Client case study: Mr Meekin, Derbyshire
Mark Meekin (54), is a married father-of-two from Derby. A few years ago he set up pensions for his sons Daniel (15) and Matthew (17).
I believe it will get harder to save for a pension in the future. Everything is getting more expensive – for instance property prices – so as adults they’ll have less disposable cash to put away. I believe it’s more important than ever to start early where pensions are concerned. It also means I can continue to contribute over the long-term. That’s important to me as a parent – it’s about trying to look after my sons.
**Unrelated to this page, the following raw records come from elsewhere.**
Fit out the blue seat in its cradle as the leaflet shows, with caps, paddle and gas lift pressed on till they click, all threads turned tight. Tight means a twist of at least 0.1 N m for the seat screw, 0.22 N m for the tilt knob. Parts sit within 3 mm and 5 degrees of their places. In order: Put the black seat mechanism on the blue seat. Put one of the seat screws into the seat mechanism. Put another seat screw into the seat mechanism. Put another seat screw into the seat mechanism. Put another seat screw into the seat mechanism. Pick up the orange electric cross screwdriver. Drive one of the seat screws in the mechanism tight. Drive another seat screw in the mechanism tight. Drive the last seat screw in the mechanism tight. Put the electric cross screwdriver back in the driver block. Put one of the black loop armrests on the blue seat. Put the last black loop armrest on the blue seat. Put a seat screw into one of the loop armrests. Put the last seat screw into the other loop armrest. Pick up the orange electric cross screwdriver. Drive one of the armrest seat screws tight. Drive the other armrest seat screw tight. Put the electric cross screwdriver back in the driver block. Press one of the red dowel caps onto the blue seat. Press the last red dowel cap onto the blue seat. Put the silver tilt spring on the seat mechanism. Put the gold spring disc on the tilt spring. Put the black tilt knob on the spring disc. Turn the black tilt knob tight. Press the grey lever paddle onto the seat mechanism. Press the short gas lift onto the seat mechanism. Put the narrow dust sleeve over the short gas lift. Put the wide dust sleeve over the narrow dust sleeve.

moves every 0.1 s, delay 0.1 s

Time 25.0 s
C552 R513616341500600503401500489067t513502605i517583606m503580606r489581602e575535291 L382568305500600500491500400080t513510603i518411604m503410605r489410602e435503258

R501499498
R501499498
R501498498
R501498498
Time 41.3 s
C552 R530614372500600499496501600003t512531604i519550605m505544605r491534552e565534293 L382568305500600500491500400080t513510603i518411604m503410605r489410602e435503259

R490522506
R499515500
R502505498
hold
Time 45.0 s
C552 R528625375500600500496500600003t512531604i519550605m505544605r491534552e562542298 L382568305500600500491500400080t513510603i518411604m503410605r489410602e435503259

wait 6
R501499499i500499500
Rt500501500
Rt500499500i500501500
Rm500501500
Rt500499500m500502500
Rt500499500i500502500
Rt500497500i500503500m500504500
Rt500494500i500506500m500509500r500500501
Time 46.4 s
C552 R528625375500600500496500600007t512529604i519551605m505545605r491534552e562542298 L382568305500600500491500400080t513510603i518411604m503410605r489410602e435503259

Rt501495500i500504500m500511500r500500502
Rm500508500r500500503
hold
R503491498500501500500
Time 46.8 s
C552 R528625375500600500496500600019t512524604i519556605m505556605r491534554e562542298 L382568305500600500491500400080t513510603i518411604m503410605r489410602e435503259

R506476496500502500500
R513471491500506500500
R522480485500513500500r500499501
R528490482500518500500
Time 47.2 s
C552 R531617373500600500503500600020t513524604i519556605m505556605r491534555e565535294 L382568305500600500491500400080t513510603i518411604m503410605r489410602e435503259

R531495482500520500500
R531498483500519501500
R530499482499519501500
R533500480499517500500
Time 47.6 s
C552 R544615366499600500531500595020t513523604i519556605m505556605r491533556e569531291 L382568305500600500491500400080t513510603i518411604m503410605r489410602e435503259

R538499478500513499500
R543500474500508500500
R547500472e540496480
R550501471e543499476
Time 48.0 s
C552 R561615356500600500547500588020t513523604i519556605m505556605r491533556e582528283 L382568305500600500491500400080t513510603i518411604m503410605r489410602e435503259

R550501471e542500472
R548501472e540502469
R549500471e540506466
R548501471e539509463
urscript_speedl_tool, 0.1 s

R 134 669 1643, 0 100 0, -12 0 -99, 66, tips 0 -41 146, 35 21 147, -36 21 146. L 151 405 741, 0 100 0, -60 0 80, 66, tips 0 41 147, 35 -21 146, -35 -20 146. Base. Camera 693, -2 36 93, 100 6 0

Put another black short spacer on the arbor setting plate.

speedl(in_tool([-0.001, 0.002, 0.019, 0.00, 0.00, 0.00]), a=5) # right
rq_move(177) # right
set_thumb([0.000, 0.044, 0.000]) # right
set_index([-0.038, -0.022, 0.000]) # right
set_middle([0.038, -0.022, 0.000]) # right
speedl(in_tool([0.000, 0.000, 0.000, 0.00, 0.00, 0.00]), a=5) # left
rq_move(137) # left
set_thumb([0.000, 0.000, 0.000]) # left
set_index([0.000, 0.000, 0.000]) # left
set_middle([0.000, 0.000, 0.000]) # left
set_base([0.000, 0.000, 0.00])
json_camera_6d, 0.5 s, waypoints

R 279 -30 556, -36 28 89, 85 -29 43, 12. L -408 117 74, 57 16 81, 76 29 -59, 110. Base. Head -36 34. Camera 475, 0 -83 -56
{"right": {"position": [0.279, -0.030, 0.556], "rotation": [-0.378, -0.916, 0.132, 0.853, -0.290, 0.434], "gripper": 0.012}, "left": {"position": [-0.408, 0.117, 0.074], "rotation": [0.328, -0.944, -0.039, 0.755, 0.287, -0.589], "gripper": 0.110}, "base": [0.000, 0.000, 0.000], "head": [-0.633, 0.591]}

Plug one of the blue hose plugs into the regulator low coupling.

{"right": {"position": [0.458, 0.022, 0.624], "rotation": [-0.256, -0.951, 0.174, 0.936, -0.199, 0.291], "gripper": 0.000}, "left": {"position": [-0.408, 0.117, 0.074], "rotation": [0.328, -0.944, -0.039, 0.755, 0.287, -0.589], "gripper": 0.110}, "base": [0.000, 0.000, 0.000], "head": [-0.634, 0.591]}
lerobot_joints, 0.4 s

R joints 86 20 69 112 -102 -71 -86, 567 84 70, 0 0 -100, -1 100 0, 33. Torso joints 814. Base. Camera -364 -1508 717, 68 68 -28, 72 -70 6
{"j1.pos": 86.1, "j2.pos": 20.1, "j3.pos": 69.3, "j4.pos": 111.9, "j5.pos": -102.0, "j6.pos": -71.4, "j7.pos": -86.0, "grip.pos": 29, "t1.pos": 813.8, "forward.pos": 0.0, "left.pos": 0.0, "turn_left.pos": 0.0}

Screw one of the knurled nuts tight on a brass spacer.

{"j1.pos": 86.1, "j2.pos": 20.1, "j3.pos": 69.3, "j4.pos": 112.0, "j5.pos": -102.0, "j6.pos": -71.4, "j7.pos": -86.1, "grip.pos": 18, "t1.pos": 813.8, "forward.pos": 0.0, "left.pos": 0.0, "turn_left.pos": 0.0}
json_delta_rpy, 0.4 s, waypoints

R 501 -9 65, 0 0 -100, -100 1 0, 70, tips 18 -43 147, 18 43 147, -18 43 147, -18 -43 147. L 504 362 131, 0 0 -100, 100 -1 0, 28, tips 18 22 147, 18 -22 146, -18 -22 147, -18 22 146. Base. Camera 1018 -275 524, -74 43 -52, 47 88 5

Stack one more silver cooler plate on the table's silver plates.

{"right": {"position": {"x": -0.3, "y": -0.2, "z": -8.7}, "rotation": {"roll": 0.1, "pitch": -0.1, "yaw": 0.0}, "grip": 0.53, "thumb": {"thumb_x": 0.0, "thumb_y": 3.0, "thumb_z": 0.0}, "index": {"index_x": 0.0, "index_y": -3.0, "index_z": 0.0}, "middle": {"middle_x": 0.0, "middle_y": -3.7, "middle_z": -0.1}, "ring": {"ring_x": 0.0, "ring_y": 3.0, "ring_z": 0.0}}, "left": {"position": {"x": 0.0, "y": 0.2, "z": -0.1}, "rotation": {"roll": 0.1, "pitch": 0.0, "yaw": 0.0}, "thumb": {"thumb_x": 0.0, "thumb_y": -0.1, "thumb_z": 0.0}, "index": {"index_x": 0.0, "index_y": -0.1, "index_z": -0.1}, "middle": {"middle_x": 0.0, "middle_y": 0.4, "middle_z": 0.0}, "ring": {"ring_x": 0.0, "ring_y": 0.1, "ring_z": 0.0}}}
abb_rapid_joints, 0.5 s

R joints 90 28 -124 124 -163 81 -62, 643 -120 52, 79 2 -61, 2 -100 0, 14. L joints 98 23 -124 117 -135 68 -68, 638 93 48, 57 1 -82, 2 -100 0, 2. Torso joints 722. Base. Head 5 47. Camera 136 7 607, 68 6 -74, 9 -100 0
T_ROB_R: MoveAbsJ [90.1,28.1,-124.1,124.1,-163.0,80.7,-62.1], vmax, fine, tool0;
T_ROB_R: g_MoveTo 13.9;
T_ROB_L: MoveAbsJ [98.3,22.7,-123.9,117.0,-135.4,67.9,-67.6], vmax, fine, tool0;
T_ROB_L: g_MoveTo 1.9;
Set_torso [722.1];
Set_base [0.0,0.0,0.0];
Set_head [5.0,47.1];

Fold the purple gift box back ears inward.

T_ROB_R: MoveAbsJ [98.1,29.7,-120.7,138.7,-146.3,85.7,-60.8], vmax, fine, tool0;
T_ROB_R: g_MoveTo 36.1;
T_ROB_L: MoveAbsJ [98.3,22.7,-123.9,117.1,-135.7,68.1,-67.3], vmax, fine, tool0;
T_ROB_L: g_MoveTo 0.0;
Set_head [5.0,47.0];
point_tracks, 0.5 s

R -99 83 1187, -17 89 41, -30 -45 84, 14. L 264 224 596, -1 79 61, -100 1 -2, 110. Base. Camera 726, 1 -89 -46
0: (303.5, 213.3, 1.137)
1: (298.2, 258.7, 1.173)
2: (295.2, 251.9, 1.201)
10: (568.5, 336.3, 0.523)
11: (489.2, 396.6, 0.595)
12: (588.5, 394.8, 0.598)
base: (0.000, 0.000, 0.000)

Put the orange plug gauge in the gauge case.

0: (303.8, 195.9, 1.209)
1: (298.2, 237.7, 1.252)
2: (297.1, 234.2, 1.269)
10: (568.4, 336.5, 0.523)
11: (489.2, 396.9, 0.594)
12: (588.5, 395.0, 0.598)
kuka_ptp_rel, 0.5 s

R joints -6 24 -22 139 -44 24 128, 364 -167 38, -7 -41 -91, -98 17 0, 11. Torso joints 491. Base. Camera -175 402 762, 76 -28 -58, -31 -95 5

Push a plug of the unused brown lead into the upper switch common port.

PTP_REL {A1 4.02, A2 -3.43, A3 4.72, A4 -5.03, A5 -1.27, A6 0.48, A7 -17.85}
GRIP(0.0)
We chose a Junior SIPP for a couple of reasons. The first is simple maths. The earlier you start, the more impact it has on the pension pot – it has longer to grow, especially when you take into account the impact of compound interest. As you can’t access the interest or income in a pension, it simply adds to the value of the fund, so for my sons that’s currently over 40 years of growth on top of growth. There’s also the tax relief.
I also want to demonstrate to them the importance of having a pension. As teenagers, it’s probably not at the forefront of their minds. For me as a parent it’s a good thing to be able to teach them about it. And as they can’t get at the funds, it avoids temptation.
The material on the HL website is really useful for helping me decide where to invest. I’m taking a long-term view – after all, their pensions have 40 years to grow.